The government has only recently begun to urge the private sector into the armaments market, presumably to try and split the costs, but so far, the private sector has been permitted only marginal participation through the provision of raw materials, semi-finished parts, components, services and some maintenance, which means that they contribute little to more sophisticated weapons systems R & D. FDI in any defense activity is limited to 26%
The size of the budget is difficult to assess. The official military budget excludes military pensions (15% of actual total outlay), the Coast Guard, the nuclear weapons arsenal, and the huge paramilitary forces. All things considered including PPP calculations, the military budget is about $ 100 billion2. The terrorist attacks on Mumbai in 2008, also terrorized the political parties who had been very sluggish about the cost of modernization, and as a result, the military asked for and got a 34% increase in its main operating funds for 2009. India is the second largest weapons importer after the Chinese, which is a reflection not only of the desire to upgrade equipment, but also the inability to produce high technology weaponry domestically. Recent purchases of new items include the Adm. Gorshkov aircraft carrier purchased from the Russians, plus another new carrier now being built by a Russian shipyard. India is also purchasing upgraded versions of Sukoi strike fighters from the Russians, plus Mirage fighters, Hawk trainers, submarines, multiple unit rocket launchers, light helicopters, long range artillery, plane-based radar, and increased funding for R & D. Funds are also included in the budget for the start of deployment of short range – 700 km Agni – I surface-to-surface missiles, and the intermediate range - 2,000 km Agni – II missiles. The Army is also seeking development of a “weapon locating “radar. The military is also seeking new “anti-terrorism” weapons – whatever that means. One of the most significant ways to redirect military expenditures would be to do what the Chinese did: radically cut back on the very large numbers of infantry troops and reinvest the money saved into high technology weaponry. This is especially true because, as a result of a recent Sixth Pay Commission report, major increases in pay, benefits and pensions will add large sums to an already tight budget. India can scarcely afford its very large standing army and paramilitary forces, but it seems extremely hard to reduce units with such grand traditions.

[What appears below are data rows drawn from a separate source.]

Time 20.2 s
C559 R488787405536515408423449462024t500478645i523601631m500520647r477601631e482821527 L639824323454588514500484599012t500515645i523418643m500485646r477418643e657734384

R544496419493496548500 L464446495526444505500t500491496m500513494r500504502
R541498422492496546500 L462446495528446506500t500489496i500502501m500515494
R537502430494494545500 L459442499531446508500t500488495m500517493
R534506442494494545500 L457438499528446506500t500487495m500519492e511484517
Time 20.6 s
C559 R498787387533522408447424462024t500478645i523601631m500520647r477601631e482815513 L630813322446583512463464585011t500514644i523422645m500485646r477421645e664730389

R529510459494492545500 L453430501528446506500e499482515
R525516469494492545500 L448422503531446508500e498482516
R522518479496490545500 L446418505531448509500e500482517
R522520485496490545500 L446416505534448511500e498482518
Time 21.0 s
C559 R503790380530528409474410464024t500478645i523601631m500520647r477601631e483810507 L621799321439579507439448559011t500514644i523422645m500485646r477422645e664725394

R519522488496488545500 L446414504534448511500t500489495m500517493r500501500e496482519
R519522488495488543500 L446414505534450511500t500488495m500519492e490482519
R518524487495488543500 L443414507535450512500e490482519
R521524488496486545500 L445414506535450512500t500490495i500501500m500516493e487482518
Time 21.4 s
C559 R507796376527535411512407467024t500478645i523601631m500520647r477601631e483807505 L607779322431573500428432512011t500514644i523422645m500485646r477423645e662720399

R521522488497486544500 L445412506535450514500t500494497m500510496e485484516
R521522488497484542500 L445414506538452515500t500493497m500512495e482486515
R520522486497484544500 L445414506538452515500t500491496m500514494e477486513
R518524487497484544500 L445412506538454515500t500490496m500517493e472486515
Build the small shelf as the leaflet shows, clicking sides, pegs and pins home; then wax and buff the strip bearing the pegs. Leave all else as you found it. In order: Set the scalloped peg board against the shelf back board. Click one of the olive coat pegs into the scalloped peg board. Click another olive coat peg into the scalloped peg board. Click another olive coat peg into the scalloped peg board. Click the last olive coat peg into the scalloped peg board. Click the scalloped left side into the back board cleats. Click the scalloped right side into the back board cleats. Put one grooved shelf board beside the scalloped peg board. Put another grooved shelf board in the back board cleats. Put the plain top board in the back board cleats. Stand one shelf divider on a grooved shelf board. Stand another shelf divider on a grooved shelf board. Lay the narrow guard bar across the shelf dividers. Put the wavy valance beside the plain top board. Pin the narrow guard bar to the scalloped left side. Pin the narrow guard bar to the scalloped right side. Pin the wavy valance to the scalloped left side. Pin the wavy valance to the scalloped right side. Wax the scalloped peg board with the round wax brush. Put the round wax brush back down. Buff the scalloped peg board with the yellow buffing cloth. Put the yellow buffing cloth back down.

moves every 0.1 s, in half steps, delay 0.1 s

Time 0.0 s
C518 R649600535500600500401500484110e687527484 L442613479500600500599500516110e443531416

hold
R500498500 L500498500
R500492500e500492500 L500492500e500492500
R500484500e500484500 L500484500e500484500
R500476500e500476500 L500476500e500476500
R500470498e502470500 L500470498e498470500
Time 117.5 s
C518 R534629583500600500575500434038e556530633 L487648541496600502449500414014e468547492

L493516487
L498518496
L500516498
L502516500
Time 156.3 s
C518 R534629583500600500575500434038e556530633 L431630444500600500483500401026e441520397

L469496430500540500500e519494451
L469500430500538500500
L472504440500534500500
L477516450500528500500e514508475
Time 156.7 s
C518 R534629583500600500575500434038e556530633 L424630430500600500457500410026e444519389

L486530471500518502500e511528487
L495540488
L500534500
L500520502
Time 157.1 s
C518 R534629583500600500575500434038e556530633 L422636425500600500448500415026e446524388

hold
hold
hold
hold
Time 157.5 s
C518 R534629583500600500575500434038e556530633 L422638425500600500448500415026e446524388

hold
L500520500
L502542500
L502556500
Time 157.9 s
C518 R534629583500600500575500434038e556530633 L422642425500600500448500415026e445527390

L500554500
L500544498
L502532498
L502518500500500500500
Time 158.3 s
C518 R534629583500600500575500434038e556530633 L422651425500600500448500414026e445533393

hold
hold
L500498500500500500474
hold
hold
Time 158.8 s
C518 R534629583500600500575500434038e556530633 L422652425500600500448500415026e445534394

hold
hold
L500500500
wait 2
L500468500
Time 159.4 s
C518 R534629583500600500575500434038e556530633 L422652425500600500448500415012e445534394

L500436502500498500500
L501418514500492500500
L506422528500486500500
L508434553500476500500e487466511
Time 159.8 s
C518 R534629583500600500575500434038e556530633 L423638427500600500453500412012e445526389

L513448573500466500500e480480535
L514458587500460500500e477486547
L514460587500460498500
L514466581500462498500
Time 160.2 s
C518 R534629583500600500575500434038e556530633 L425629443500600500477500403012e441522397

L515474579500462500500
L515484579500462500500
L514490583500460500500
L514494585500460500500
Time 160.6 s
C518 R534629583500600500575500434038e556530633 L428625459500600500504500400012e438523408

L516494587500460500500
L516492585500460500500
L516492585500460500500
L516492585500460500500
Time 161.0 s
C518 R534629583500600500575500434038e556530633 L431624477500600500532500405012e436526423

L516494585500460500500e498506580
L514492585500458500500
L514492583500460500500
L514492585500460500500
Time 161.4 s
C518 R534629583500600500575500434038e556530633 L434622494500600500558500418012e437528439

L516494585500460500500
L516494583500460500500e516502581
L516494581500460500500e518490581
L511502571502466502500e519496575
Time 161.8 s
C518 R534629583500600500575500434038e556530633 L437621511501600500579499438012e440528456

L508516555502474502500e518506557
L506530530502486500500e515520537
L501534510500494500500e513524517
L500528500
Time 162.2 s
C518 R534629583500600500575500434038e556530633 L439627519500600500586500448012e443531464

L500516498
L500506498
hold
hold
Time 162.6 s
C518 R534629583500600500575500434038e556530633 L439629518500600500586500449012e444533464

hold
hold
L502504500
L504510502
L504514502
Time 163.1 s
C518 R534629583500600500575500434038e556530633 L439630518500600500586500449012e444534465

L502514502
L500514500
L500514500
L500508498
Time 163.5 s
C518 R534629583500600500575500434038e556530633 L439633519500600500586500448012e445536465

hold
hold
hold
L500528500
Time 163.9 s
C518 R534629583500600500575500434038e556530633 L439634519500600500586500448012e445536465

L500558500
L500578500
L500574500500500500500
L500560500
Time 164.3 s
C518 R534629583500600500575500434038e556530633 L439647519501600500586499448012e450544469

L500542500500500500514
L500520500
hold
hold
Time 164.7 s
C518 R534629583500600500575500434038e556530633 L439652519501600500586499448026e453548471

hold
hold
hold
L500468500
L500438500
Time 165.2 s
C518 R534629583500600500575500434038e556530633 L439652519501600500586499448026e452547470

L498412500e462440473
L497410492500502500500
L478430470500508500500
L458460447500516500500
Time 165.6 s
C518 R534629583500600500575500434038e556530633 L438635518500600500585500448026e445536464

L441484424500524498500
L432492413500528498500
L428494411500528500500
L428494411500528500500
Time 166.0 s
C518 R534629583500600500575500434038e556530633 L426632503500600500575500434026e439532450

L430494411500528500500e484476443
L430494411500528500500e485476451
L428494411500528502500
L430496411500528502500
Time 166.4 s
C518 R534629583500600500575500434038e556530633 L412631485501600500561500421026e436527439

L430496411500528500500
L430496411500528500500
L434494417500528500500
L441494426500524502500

The Iraq war proved to be a great surprise to military planners and procurement officials because of it demonstrated the great superiority of U. S. vs. Russian weapons systems which are heavily relied upon in the Indian armed forces. There is a growing feeling that scarce military funds will be better spent on U. S. and other western country weaponry. This fits in with other tides running in Indian foreign affairs – the decline of the Soviet Union as a potential ally, the surge of concern over the rise of China and its military modernization program, the decline of Pakistan, and the fact that the “on again, off again” relationship with the United States seems again to be “on”. This is especially true because the Indian R & D community which was supposed to key the development of Indian domestic weapons development capability seems to have promised much, but delivered little. Soviet weapons systems were often disappointing, lacking promised performance and often proving to be of poor quality and reliability. Many Soviet suppliers have gone out of business and been replaced with post Soviet owners and managers, but some sources of replacement/repair parts have been lost, and it seems hard for Indian enterprises to fill these gaps. But still, the major purchases being made remain heavily oriented toward Russian sources which are still said to supply over 50% of India’s military hardware.
The Indian Army numbers over 1.4 million troops on active service plus more than two million reserve troops, making it the second largest standing army in the world and it is almost all volunteer and has long been able to maintain a large number of permanent long serving troops as its core (Global Security 2009). But pay is low, morale is often poor, discipline is often weak, and there is a growing pattern of accusations of corruption. It also seems true that fewer young men are enlisting, more are opting out, and even appointments to the Indian Military Academy are less sought. But still, the government is attempting to find ways to modernize Army weaponry. Indian armored units, which have performed well against the Pakistan Army are being beefed up with the purchase of more than 1,600 new T-90 main battle tanks from Russian sources, along with more than 4,000 Milan 2T anti-tank guided missiles. It has been involved in four wars with Pakistan (1947, 1965, 1971, and 1999) of which it can be said it won three. It has fought one war against the Chinese in 1962, which was a military disaster, and led to a new emphasis on military modernization that is still progressing slowly. It usually fields about 36 divisions, 97 armored regiments with more than 3,200 main battle tanks, 3,200 artillery pieces, 1,500 aircraft, and more than 2,000 battle field ballistic missiles. The Chinese realized, in the post Maoist period that its huge army was far larger – and far more expensive – than the country needed or could support, and it has spent 25 years reducing the size of its standing army and re-equipping the remaining forces. It is felt that perhaps India is facing the same problems, and they it may need to decide to trim back its standing forces, so that the money saved could be used to finance modernization. As with the other services, most of the Army’s weapons are imported, but there are more small arms and ammunition being produced domestically.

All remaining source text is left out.